Дик сидит за столом, за ужином. Его большие руки, его двадцать прожитых лет никак не рифмуются с выражением на лице как у потерявшегося маленького мальчика.
«Лю-любоф», – проговаривает он. Еще одно трудное слово.
«Да вы, наверно, шутите, сэр. Вся эта чушь насчет „однажды вы станете взрослыми“, все это дерьмо насчет „однажды вы будете точь-в-точь как ваши родители“. Даже если все это и так, кто сказал, что мы вообще задержимся в этом мире достаточно долго, чтобы успеть стать родителями?..»
«Герцогская Голова». Фальшивый красный бархат. Псевдотюдоровские панели из поддельного дуба и на них псевдогеоргианские каретные фонари. Между случайных звуков постоянный «клыбрдым» игровых автоматов и бибиканье игрового телешоу. Какие мы скорые насчет рвануть вперед… и как мы продолжаем цепляться за детские наши погремушки…
И как же быстро наш сострадательный и угодливый – на пару минут – Прайс снова набрал боевой пыл. И всего-то пропустил за воротник одну-единственную «Кровавую Мэри». И допивает вторую – одним глотком. (Куда же подевались пиво и доброе расположение духа?)
«И кто сказал, что, даже если мы задержимся, нам захочется заводить детей – глядя на то, что творится вокруг? Кто сказал, что в перспективе у нас мир, который не стыдно будет им оставить?»
(Однако, если никто не станет заводить детей, вообще никакого мира не будет, так на так…)
«Кто сказал, что мы хотим рожать детей в любом из возможных здесь и сейчас миров?»

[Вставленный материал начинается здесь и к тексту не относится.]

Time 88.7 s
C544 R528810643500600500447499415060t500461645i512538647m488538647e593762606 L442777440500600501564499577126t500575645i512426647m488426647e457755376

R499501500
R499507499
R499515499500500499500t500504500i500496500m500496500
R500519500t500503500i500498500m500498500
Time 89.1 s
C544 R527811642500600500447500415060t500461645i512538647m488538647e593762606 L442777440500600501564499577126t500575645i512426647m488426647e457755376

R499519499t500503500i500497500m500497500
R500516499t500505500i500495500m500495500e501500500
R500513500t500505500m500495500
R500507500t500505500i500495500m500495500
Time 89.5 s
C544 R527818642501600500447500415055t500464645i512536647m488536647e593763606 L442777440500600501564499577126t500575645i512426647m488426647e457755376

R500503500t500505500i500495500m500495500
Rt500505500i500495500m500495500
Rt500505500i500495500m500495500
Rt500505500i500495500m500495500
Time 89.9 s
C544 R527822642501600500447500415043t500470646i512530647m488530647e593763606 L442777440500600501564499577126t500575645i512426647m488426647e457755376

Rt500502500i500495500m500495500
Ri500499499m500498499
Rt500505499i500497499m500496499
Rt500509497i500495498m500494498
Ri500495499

Он смотрит на меня, сей отец-основатель Холокост-клуба, этот обозленный, напуганный, готовый все и вся отрицать мальчик.
(Да-да, это наша вина, Прайс. Старшего поколения. Мы не были бдительны. Мы дали миру ускользнуть из рук. Хотя обязаны были его спасти.)
«Представьте себе, сэр, что вы бы еще могли завести собственных детей, чисто теоретически… вы взяли бы на себя?..»
И забывается. И тут же вспоминает снова. И заливается краской; и вид смущенный, виноватый, испуганный. Вытирает кляксу томатного сока с верхней губы.
Фруктовый покер проблевался наконец. Космические пришельцы кончились.
«Извините. Я не хотел…»
Да нет, все в порядке, потому что, видишь ли, когда-то у меня был ребенок. Нет. Я в буквальном смысле слова. Я не про нынешние времена, я про 1943 год (ты ведь не стал бы называть ту эпоху золотым веком нашей цивилизации, верно?). Или, может быть, лучше сказать по-другому: когда-то у Мэри был ребенок. Ее менструальный цикл, которым она так гордилась и о котором столько говорила, зациклился. Месячные не пришли в положенный срок, а потом мало-помалу у нее внутри стали происходить разного рода превращения, в полном согласии с принятой в подобных случаях процедурой. И, шестнадцати лет от роду, в 1943-м, в компании всех этих немногим-более-старших-чем-я солдат, моряков и летчиков, которые торопливо засевали семенем подвернувшиеся им делянки, откладывая таким образом, в наступившую эру вселенского кризиса, хоть что-то на будущие времена, я также оказался лицом к лицу с перспективой нечаянного отцовства.